Cloud Architect Design Tools (CADT) supports Resource Access Management (RAM) and Resource Management of Alibaba Cloud. Therefore, you can manage the permissions on CADT and applications and templates in CADT with ease.
Overview
On the Permission Management page of the CADT console, you can perform the following steps to manage permissions: create a RAM user, create a resource group, grant permissions to the RAM user, and add RAM authorization.
The permission management feature of CADT is available only for Alibaba Cloud accounts.
Create a RAM user: Create a RAM user and authorize the RAM user to access related resources.

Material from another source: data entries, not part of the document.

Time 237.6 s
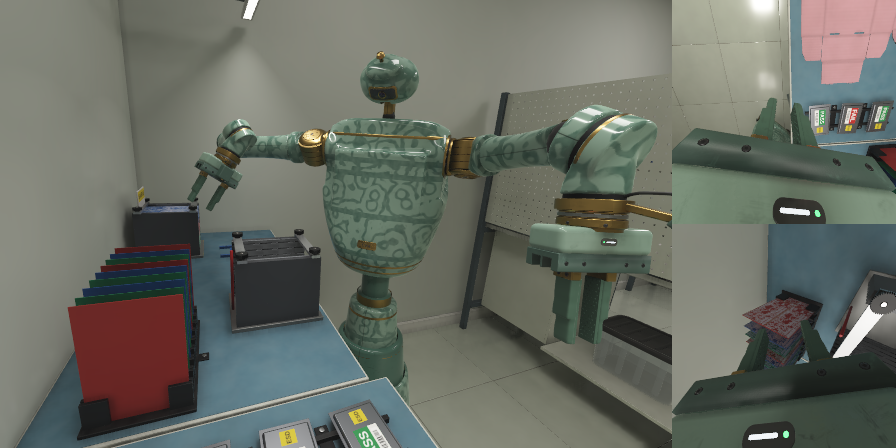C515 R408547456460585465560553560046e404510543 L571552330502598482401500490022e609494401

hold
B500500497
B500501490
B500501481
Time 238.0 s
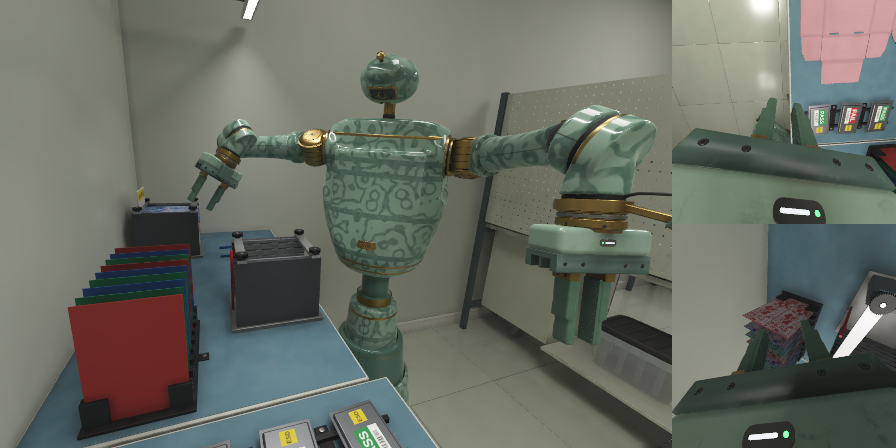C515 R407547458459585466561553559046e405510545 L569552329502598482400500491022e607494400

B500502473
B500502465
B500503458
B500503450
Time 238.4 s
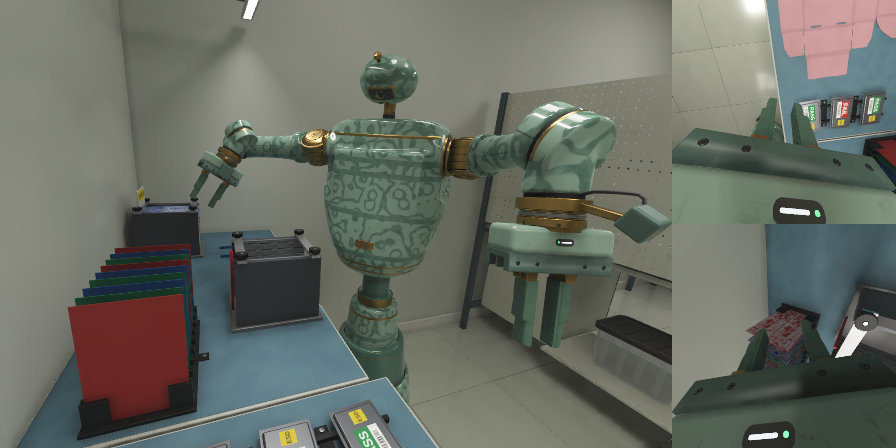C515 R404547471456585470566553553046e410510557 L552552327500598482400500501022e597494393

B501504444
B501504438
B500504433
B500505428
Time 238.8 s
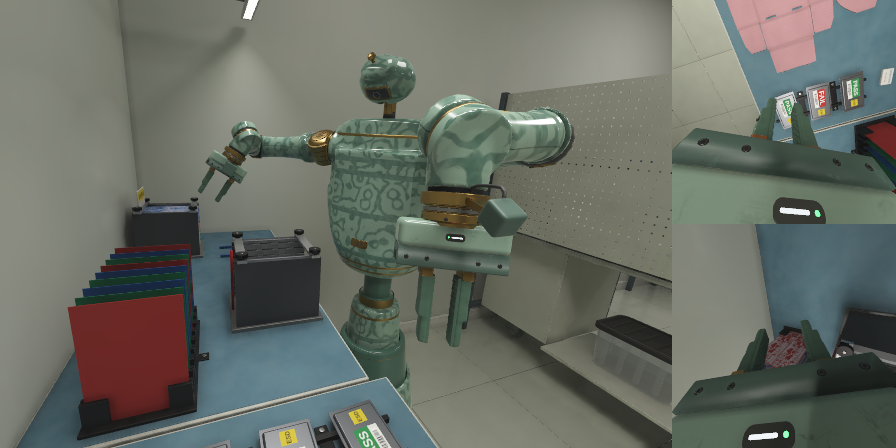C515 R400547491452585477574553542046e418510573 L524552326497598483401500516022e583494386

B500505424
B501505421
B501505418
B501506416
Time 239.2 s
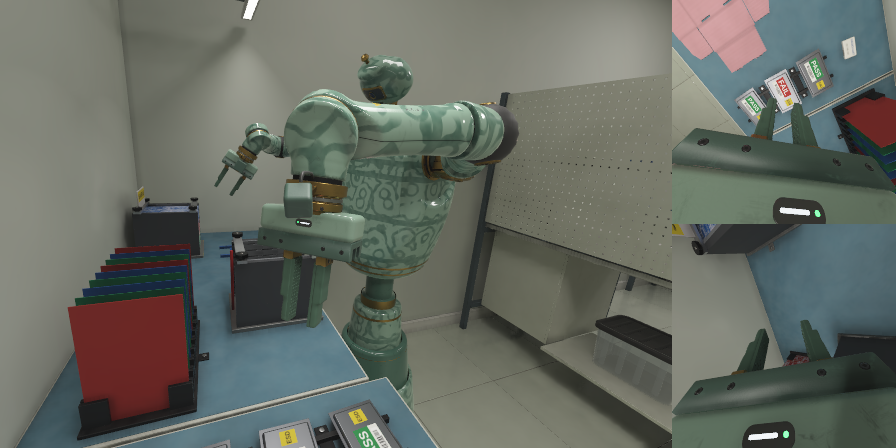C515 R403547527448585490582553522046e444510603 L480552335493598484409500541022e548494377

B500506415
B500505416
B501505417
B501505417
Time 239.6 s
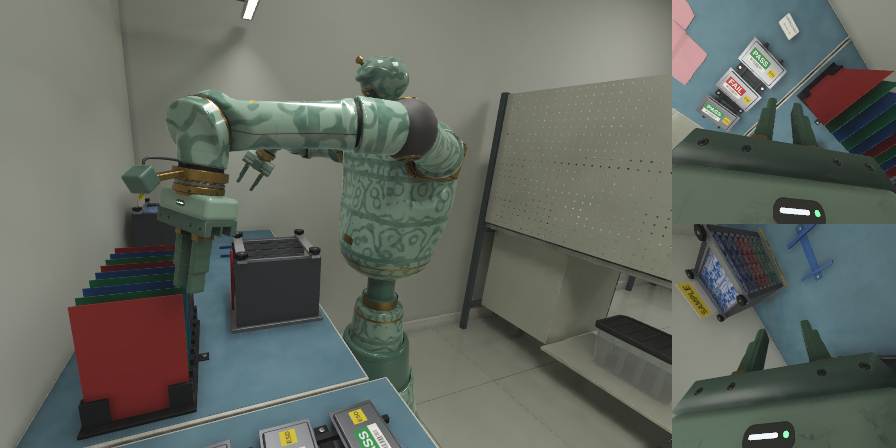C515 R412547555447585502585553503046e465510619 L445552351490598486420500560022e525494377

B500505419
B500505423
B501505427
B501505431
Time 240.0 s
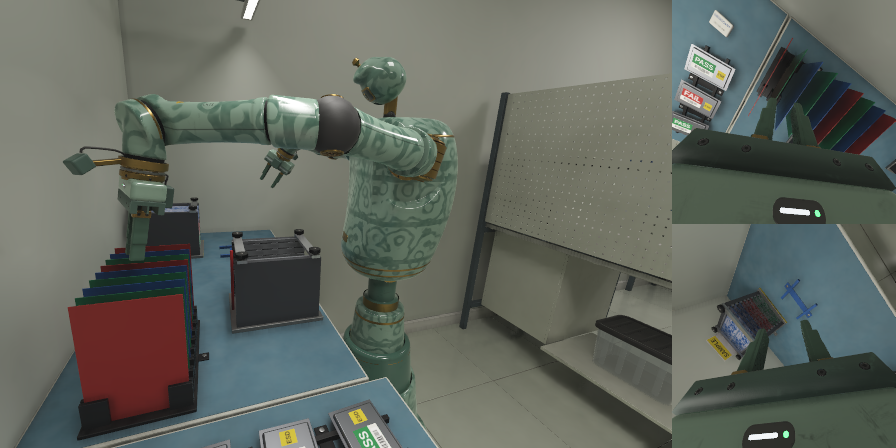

Create a resource group: Create a resource group to manage Alibaba Cloud resources based on dimensions such as business department and project.
Grant permissions to a RAM user: Grant permissions to the RAM user so that the RAM user can access the related Alibaba Cloud resources.
Add RAM authorization: Grant permissions on the resource group to a principal so that the principal obtains the permissions on resources in the resource group.
In the following sections, an example is used to show you the application scenario and usage method of the permission management feature in CADT.
Example
In this example, two applications are created in CADT: app-test and app-dev. You need to grant specific permissions on the two applications to different RAM users. For example, you grant developers (the RAM user cadt-dev001) the permissions on only app-dev and testers (the RAM user cadt-test001) the permissions on only app-test.
Prerequisites
The applications app-test and app-dev are created in the CADT console. For more information, see Create a custom application. The following figure shows the created applications.
Step 1: Create RAM users
You need to create two RAM users: cadt-dev001 for developers and cadt-test001 for testers.
Log on to the CADT console by using an Alibaba Cloud account.
In the top toolbar, choose Manage > Permission Management. The Permission Management page appears.
NoteThe permission management feature of CADT is available only for Alibaba Cloud accounts.
On the Permission Management page, click Create User.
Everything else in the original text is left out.